From: Prabhjyot Singh Sodhi <prabhjyotsingh95 () gmail com>
Date: Tue, 21 Jun 2016 11:25:27 +0530

Hi list!

It was another great week. I have finished working on changing on the
database representation.

Accomplishments:
- Figured out a seg fault that I was stuck on when trying to get the top 3
predictions from opencv (as of now opencv just returns one predicted class)
- Figured out the bare minimum modules (from opencv) that'll be required
for shipping purposes if we choose to go with the random forest model.
(This is because shipping the entire library will be too costly for nmap
memory wise)
- As I mentioned above, finished changing db representation. After the
change, we have 73 groups instead of the original 96.

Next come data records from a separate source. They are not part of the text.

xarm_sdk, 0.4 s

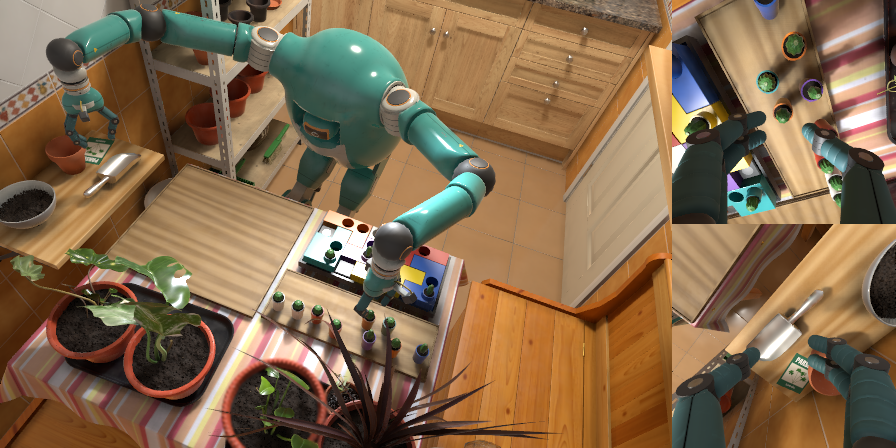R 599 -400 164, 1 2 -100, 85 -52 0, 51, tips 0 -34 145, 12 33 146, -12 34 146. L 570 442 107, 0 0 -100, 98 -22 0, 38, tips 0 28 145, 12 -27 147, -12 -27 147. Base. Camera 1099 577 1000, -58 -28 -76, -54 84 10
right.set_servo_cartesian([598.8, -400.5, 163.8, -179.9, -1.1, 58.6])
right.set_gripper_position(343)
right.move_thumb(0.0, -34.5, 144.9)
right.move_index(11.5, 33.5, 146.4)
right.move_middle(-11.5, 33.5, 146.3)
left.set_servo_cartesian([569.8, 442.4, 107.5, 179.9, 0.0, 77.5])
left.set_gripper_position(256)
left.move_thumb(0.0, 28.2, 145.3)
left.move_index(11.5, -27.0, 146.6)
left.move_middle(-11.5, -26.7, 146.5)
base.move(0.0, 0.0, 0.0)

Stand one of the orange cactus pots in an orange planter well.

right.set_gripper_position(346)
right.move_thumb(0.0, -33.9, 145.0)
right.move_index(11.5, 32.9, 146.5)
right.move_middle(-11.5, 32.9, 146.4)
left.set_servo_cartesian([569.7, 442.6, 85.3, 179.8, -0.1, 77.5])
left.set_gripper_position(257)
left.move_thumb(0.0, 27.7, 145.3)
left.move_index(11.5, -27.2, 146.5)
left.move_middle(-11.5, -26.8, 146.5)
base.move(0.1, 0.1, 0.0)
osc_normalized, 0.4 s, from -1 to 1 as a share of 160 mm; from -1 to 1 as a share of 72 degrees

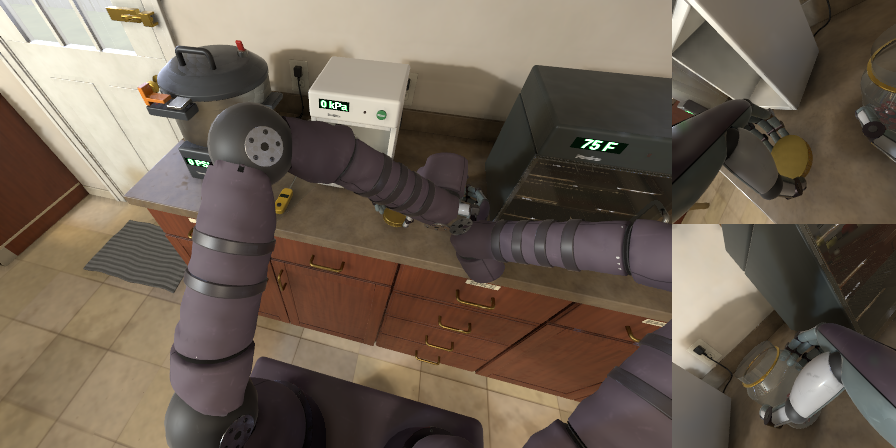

Okay so I have been working on changing the database representation in the
past few weeks, but why change it at all?
So the current database representation which is used by the logistic
regression model is based on fact that all prints which are members of a
group are very similar to each other (value wise). This is in contrast to
how classes are in normal learning systems (A learning system is one
wherein you are trying to teach a system to do something (prediction of os
in our case)). Usually we'd have a target variable (operating system in our
case) and have one group for some operating system (or a set of operating
systems) and all prints corresponding to the operating system would go into
the group. And this is exactly what we have attempted with the new
representation.

Now, to achieve this, one simple solution could have been to just have one
group for each operating system (each version, so one per linux kernel).
Given the low number of prints this would have resulted in a very high
number of groups with very less number of prints in each group which would
have made prediction more difficult. That is why we tried to keep similar
versions of the same operating system in the same group.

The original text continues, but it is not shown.